Police commissioner Ray Kelly is right: black and Latino politicians should get over beating the same old racial drum.
They’re quick to castigate the NYPD’s effective stop-and-frisk policy, claiming it unfairly targets minorities, but they’re slow to condemn the violent crime in their own neighborhoods responsible for introducing the vital law enforcement weapon that’s been around since 1968 when the Supreme Court ruled that cops are duty-bound to act on their reasonable suspicions.
The numbers dispel any trumped-up grievances about discrimination: “96 percent of the shooting victims in this city are black or Latino,” according to Commissioner Kelly. In addition, a collation of victim reports reveals that blacks committed 66 percent of all violent crime in the city in 2009, including 80 percent of shootings and 71 percent of robberies, while blacks and Latinos combined accounted for 98 percent of reported gun assaults, states Heather Mac Donald, a fellow at the Manhattan Institute, and author of “Are Cops Racist?”
That’s of no consequence to vocal stop-and-frisk critics like state Sen. Eric Adams (D–Flatbush), Councilman Jumaane Williams (D–Canarsie), and Assemblyman Hakeem Jeffries (D–Fort Greene), all of whom are black, plus Councilwoman Melissa Mark-Viverito (D–East Harlem), who was born in Puerto Rico. Their advancement of an anachronistic racial agenda over a good citizenship one has a long, detrimental reach.

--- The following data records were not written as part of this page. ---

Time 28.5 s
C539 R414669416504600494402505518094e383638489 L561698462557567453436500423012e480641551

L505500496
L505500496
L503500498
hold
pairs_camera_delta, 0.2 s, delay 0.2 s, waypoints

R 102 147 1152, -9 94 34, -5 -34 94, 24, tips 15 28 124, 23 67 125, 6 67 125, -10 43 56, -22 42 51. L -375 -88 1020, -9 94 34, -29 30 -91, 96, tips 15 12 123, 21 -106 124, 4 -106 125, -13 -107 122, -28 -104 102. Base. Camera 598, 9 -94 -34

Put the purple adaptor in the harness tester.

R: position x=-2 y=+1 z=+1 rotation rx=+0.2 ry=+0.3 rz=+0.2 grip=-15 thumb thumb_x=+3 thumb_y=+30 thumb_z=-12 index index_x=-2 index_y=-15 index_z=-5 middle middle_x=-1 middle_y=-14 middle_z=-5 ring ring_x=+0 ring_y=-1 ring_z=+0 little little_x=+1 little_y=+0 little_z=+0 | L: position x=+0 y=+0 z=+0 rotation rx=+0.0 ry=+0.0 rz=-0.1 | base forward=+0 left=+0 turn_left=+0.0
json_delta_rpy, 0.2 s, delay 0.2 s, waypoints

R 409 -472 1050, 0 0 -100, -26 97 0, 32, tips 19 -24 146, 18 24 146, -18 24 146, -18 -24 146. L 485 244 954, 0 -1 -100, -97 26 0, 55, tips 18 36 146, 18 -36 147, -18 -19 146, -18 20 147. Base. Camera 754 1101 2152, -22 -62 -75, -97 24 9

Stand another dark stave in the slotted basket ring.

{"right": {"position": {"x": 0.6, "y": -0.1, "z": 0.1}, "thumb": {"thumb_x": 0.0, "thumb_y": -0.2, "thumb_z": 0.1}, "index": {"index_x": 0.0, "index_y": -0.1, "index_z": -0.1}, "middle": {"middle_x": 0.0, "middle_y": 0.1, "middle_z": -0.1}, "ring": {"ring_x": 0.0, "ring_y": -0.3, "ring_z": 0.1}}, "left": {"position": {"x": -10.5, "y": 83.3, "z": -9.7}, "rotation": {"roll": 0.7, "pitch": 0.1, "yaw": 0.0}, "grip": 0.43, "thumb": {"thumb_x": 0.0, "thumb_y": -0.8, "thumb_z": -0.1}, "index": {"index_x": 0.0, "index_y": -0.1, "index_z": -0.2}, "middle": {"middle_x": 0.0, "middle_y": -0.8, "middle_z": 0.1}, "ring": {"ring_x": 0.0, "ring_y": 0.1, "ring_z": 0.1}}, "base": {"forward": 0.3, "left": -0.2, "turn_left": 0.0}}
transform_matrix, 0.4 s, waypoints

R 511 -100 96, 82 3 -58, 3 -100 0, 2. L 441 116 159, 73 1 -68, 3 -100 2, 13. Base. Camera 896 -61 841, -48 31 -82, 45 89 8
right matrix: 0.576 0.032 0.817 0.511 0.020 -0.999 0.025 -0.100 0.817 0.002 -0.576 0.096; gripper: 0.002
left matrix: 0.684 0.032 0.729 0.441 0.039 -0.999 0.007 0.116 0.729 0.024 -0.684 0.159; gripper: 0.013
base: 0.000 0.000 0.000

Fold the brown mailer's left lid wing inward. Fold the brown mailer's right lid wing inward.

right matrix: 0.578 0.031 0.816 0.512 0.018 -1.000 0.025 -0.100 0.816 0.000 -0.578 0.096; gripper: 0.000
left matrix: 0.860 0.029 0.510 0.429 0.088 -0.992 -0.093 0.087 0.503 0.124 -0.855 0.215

It certainly gave a free pass to the insolent students from JHS 292 in East New York, who tossed trash into the National Sept. 11 Memorial and Museum on a field trip, while another student on the same trip was busted for smuggling in bullets.
Adams and Jeffries also undermined operations in Albany in March when they donned hoodies along with four other lame duck leaders in a ridiculous protest of the Trayvon Martin fatal shooting in Florida, which they blamed on — guess what? — negative race relations in the Big Apple.
Their misplaced outrage and political opportunism made a mockery, too, of the blood-soaked week of July 4, which saw 77 shootings in the city, including that of a 3-year-old in Bedford-Stuyvesant.
It’s time the race card was ditched, but don’t hold your breath: Adams, a former cop, co-founder of 100 Blacks in Law Enforcement Who Care, and a candidate in the Brooklyn borough president’s race, dragged race into the seating arrangements at a Jan. 2011 Senate confirmation hearing. Williams introduced a bill earlier this year requiring cops to hand their business cards to those they stop-and-frisk when the information needed to track them down is clearly visible on their uniforms. Jeffries, for his part, has termed stop-and-frisk as a “humiliating, degrading experience, and a violation of our civil rights” — more so than the humiliation, degradation, and violation endured by the victims of thugs who aren’t even given a slap on the wrist by their community leaders? And Mark-Viverito wants folks to “demand accountability” from NYPD, but apparently none from the culprits responsible for routinely breaching our good faith and quality of life.
Their effrontery advances the incorrect mind-set — particularly for black youth — that the city is a white supremacist ever aiming for their jugular.
Adams and his cohorts should take heed of the wise person who once said that “children are great imitators, so give them something great to imitate.”